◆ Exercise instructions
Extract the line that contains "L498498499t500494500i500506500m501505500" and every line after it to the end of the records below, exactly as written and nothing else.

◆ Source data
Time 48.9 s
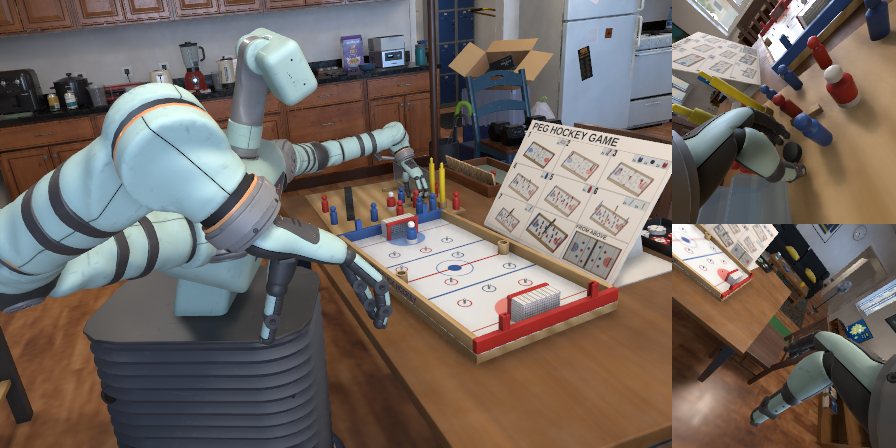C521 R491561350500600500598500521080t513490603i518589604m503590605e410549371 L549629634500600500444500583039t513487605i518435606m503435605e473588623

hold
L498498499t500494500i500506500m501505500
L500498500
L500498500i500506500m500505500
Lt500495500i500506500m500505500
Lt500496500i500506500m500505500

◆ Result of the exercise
L498498499t500494500i500506500m501505500
L500498500
L500498500i500506500m500505500
Lt500495500i500506500m500505500
Lt500496500i500506500m500505500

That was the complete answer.